|
Entre 1598 y 1621, Felipe III, o más bien sus validos, el duque de Lerma, primero, y el de Osuna, después, trataron de llevar la paz a sus dominios mediante la firma de tratados y treguas. La política intransigente en el interior de España continuó, sin embargo; casi 300.000 moriscos (musulmanes bajo dominio cristiano) fueron expulsados de la península entre 1609 y 1612.
Felipe IV (1621-1665) confió el gobierno al conde duque de Olivares, hombre inteligente, enérgico y ambicioso. En el exterior, Olivares se dejó envolver en la guerra de los treinta años, que, comenzada victoriosamente, concluyó con estrepitosas derrotas; la de Rocroi, en 1643, condujo a la paz de Westfalia, firmada cinco años después con las potencias protestantes. En la posterior guerra con Francia, la paz de los Pirineos, de 1659, restituyó a este país los territorios de Artois, el Rosellón y la Cerdaña, anteriormente en poder de España.

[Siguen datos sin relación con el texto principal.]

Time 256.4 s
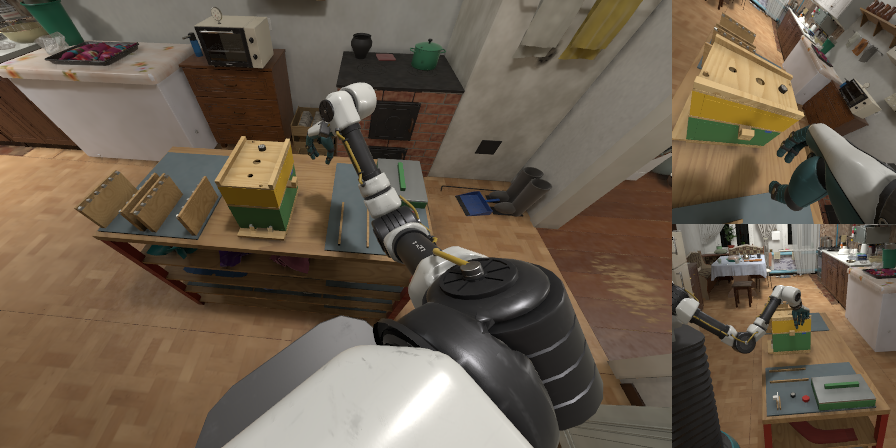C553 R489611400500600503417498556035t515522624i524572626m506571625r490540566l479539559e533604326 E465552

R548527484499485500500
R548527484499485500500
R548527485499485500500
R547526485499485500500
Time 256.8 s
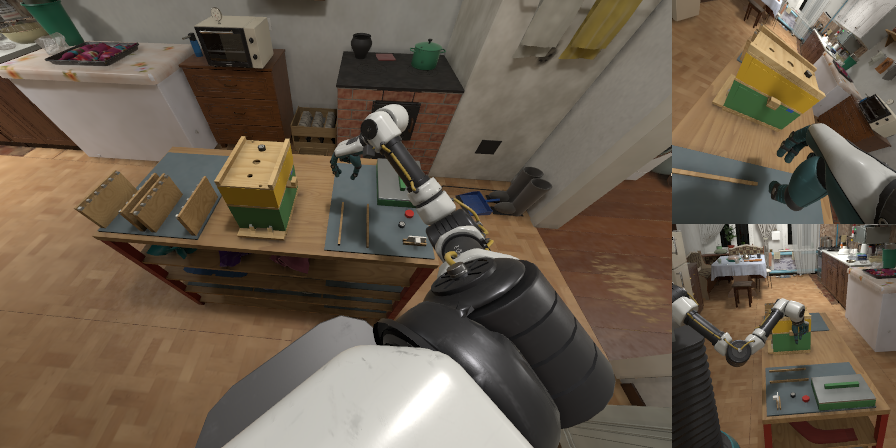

En el plano interior, el intento de extender las exacciones que habían arruinado a Castilla a los demás reinos ibéricos provocó la rebelión de Portugal, que se separó definitivamente junto con sus colonias en 1640, y la secesión de Cataluña, que fue dominada en 1659.
El reinado del incapaz Carlos II (1665-1700) constituyó un largo compás de espera, en el que las potencias europeas se dispusieron a repartirse los despojos del extenuado imperio español.